Lo anterior deja en claro que no es posible negar a la adolescencia como una etapa de vida caracterizada por el cambio y el conflicto, donde la aparición de síntomas psicológicos o conductuales pueden corresponder a una manifestación externa transitoria de la metamorfosis por la que está atravesando el joven, y en ocasiones a indicios del comienzo de algún trastorno mental que trae como consecuencia la continuación de estas conductas en la adultez (Florenzano, 2003).
60 Ahora bien, para comprender el contexto escolar y dar cuenta de su complejidad es necesario desmenuzar los elementos que componen la escuela y las relaciones entre los mismos, para lo cual la teoría general de sistemas creada por Bertalanffy (1976) se presenta pertinente para tal fin.

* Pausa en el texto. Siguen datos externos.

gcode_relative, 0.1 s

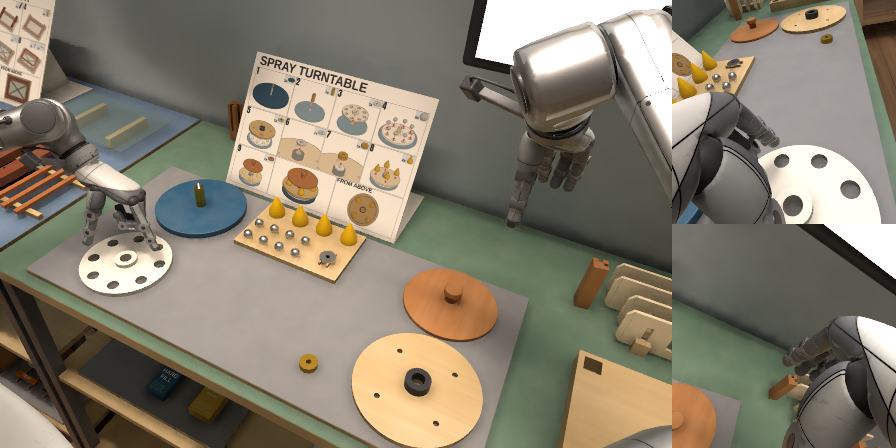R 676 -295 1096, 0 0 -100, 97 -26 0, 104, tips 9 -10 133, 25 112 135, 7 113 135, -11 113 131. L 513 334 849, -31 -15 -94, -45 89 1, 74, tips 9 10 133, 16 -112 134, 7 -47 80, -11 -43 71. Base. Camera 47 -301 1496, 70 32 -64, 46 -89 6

Dicho postulado enuncia la interdependencia de los componentes de una entidad física o conceptual, dando la pauta para hacer énfasis en la diferenciación de los elementos internos, la influencia del entorno externo y las secuencias de su interacción (Dowling y Orborne, 1996). Desde esta perspectiva, la escuela vista como un sistema, implica considerarla como una entidad conformada por diferentes subsistemas, entre los cuales Gairín (1996) menciona el de objetivos, que se constituye por la definición de metas que en íntima conexión con el ambiente se proponen para la institución; el de medios, que se refiere a los elementos humanos, materiales y funcionales; y el de control, el cual señala los procesos de medición e interpretación que se dan en el contexto escolar, permitiendo comprender junto a su dimensión histórica la multiplicidad de posibilidades ante cualquier realidad concreta.

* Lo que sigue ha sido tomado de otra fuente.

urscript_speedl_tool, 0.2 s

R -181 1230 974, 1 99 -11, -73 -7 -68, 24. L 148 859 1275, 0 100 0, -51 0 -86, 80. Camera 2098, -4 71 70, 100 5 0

Asimismo, Gairín (1996) concibe a la escuela como un sistema abierto, es decir, como un esquema recurrente de hechos diferenciado del medio circundante, pero a la vez dependiente de él, que se relaciona íntimamente con su entorno, recibe orientaciones del mismo para su acción y actividad; y se proyecta a su vez socialmente.

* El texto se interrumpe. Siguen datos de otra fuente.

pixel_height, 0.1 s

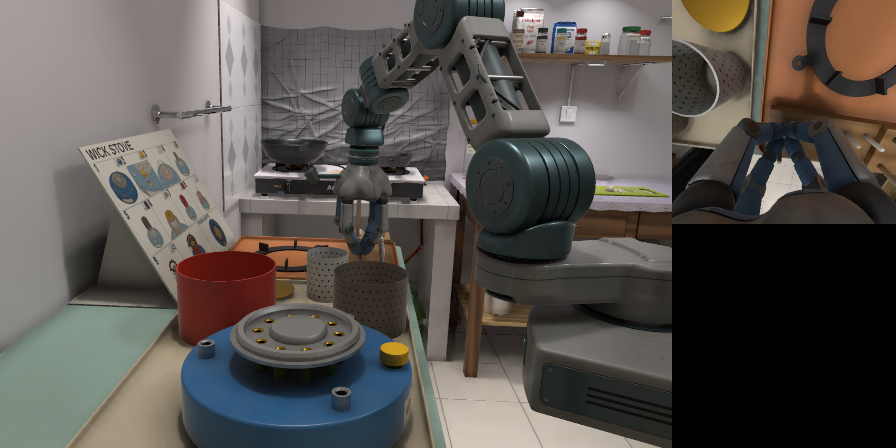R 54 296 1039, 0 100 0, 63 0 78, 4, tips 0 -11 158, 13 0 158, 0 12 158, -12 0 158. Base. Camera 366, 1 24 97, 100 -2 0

Lo cierto es que la escuela es un microcosmos de la sociedad con un potencial positivo para crear un contexto no sólo de aprendizaje, sino también de convivencia y comunicación, cumpliendo una enorme gama de funciones manifiestas y latentes que caben dentro del concepto de educación, el cual se refiere en términos generales al desarrollo integral del ser en formación (Blanco, Yubero y Larrañaga, 2007).
Gairín (1996) menciona que la escuela incluso ha sido descrita como un ecosistema con una constante interacción endógena y exógena, por lo que la idea de ruptura entre escuela y no escuela, adentro y afuera, debe ser evitada, siendo la relación e influencia de
61 la escuela con su entorno, real, en la medida que existan procesos de participación social, que permitan plantear y discutir abiertamente los conflictos con sistemas más amplios.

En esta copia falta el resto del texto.